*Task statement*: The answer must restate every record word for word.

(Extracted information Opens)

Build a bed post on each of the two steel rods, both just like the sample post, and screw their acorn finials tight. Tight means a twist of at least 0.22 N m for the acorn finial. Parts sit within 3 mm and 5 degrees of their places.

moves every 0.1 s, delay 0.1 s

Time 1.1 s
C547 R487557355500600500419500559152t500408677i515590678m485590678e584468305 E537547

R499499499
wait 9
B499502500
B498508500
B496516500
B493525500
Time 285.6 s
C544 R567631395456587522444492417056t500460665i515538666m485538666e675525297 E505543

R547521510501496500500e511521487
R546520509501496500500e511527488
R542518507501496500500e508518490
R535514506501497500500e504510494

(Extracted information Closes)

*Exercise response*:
Build a bed post on each of the two steel rods, both just like the sample post, and screw their acorn finials tight. Tight means a twist of at least 0.22 N m for the acorn finial. Parts sit within 3 mm and 5 degrees of their places.

moves every 0.1 s, delay 0.1 s

Time 1.1 s
C547 R487557355500600500419500559152t500408677i515590678m485590678e584468305 E537547

R499499499
wait 9
B499502500
B498508500
B496516500
B493525500
Time 285.6 s
C544 R567631395456587522444492417056t500460665i515538666m485538666e675525297 E505543

R547521510501496500500e511521487
R546520509501496500500e511527488
R542518507501496500500e508518490
R535514506501497500500e504510494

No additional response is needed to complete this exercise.